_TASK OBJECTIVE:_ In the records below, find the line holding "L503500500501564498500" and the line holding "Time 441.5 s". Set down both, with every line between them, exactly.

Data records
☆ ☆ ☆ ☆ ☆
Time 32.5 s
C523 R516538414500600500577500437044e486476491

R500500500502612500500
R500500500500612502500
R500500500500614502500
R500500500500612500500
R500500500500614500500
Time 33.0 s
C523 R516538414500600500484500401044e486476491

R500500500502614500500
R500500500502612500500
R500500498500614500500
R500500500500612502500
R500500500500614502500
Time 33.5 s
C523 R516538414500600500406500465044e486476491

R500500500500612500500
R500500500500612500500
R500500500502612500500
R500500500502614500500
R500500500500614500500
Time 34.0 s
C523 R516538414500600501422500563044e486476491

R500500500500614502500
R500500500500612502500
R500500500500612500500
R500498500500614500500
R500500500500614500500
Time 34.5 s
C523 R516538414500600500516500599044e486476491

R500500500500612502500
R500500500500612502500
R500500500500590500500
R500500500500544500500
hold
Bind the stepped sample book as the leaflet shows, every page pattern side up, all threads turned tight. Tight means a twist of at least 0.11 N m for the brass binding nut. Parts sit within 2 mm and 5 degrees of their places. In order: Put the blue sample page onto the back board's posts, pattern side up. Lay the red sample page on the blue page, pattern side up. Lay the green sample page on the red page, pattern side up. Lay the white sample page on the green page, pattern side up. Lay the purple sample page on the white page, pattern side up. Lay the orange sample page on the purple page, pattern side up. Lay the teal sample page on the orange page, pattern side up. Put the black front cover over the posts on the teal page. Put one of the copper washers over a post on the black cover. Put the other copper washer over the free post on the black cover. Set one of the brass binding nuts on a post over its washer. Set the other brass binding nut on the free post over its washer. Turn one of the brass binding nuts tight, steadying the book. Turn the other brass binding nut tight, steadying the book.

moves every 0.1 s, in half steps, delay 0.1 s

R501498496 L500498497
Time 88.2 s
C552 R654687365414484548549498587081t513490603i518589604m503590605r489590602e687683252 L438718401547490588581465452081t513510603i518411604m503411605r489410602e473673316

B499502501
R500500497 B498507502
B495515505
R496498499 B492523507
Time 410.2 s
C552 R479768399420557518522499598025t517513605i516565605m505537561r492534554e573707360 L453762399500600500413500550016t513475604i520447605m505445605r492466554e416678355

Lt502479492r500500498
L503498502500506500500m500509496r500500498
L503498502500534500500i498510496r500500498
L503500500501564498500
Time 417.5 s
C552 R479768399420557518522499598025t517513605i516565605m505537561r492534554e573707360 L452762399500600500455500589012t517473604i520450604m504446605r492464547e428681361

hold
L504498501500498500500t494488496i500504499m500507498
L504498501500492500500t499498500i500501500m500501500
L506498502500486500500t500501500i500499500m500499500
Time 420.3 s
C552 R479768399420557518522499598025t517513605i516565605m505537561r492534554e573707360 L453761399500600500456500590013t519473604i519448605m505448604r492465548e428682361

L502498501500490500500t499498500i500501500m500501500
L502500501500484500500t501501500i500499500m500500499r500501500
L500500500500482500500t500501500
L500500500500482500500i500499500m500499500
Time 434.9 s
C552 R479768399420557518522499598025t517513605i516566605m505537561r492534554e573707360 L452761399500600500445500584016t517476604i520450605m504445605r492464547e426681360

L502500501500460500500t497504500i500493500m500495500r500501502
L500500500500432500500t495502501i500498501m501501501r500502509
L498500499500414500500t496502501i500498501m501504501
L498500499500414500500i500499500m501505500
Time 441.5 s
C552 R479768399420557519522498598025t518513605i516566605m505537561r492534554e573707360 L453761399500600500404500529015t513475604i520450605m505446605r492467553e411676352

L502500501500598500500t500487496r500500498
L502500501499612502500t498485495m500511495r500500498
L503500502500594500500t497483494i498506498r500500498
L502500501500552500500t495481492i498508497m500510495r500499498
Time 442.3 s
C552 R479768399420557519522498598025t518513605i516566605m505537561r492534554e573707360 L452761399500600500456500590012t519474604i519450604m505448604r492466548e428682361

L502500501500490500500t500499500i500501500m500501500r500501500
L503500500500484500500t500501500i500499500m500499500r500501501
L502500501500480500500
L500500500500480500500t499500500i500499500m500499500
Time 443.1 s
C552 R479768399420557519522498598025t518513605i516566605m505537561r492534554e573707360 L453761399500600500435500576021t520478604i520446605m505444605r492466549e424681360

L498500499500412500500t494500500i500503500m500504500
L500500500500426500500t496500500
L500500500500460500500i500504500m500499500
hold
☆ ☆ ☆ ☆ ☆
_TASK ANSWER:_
L503500500501564498500
Time 417.5 s
C552 R479768399420557518522499598025t517513605i516565605m505537561r492534554e573707360 L452762399500600500455500589012t517473604i520450604m504446605r492464547e428681361

hold
L504498501500498500500t494488496i500504499m500507498
L504498501500492500500t499498500i500501500m500501500
L506498502500486500500t500501500i500499500m500499500
Time 420.3 s
C552 R479768399420557518522499598025t517513605i516565605m505537561r492534554e573707360 L453761399500600500456500590013t519473604i519448605m505448604r492465548e428682361

L502498501500490500500t499498500i500501500m500501500
L502500501500484500500t501501500i500499500m500500499r500501500
L500500500500482500500t500501500
L500500500500482500500i500499500m500499500
Time 434.9 s
C552 R479768399420557518522499598025t517513605i516566605m505537561r492534554e573707360 L452761399500600500445500584016t517476604i520450605m504445605r492464547e426681360

L502500501500460500500t497504500i500493500m500495500r500501502
L500500500500432500500t495502501i500498501m501501501r500502509
L498500499500414500500t496502501i500498501m501504501
L498500499500414500500i500499500m501505500
Time 441.5 s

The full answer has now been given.